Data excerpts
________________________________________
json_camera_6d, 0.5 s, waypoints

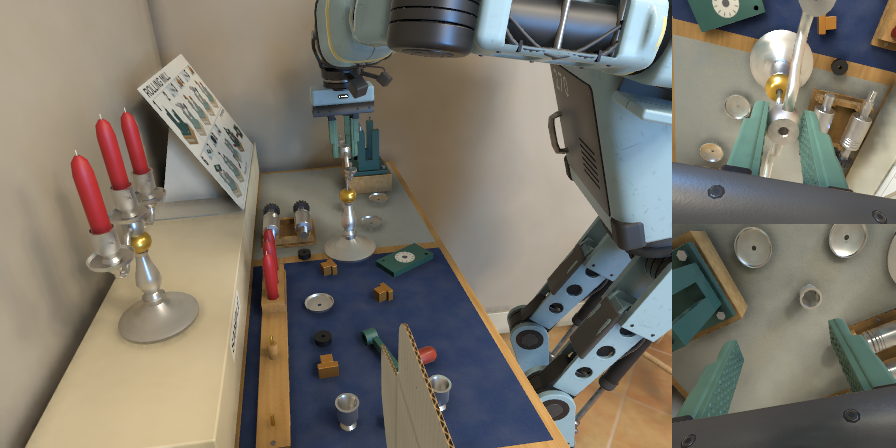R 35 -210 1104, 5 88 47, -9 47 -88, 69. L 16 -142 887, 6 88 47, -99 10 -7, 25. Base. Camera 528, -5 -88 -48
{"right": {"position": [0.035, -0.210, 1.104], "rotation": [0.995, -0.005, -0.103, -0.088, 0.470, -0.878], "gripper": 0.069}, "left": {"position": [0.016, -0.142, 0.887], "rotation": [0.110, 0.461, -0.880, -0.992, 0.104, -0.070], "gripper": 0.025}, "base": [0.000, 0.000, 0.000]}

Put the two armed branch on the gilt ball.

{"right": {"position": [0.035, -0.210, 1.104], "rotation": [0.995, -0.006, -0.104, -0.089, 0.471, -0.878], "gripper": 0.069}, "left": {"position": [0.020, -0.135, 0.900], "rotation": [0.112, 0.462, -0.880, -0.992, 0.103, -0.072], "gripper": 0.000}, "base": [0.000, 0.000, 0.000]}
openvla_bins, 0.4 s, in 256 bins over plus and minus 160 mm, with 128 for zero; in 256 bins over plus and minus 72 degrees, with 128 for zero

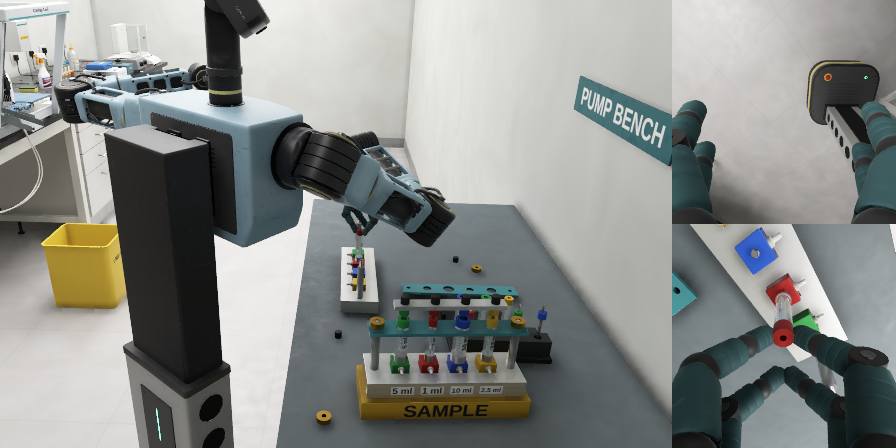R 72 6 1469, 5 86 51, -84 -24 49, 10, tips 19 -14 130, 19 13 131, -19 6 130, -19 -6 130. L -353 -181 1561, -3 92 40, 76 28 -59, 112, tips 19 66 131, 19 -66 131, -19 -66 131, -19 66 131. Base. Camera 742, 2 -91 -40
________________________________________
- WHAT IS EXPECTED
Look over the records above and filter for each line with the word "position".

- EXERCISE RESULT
{"right": {"position": [0.035, -0.210, 1.104], "rotation": [0.995, -0.005, -0.103, -0.088, 0.470, -0.878], "gripper": 0.069}, "left": {"position": [0.016, -0.142, 0.887], "rotation": [0.110, 0.461, -0.880, -0.992, 0.104, -0.070], "gripper": 0.025}, "base": [0.000, 0.000, 0.000]}
{"right": {"position": [0.035, -0.210, 1.104], "rotation": [0.995, -0.006, -0.104, -0.089, 0.471, -0.878], "gripper": 0.069}, "left": {"position": [0.020, -0.135, 0.900], "rotation": [0.112, 0.462, -0.880, -0.992, 0.103, -0.072], "gripper": 0.000}, "base": [0.000, 0.000, 0.000]}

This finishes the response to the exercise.